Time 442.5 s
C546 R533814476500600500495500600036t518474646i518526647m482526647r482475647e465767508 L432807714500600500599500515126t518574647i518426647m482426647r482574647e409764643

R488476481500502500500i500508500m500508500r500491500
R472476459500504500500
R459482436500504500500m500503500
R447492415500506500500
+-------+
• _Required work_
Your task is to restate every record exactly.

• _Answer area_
Time 442.5 s
C546 R533814476500600500495500600036t518474646i518526647m482526647r482475647e465767508 L432807714500600500599500515126t518574647i518426647m482426647r482574647e409764643

R488476481500502500500i500508500m500508500r500491500
R472476459500504500500
R459482436500504500500m500503500
R447492415500506500500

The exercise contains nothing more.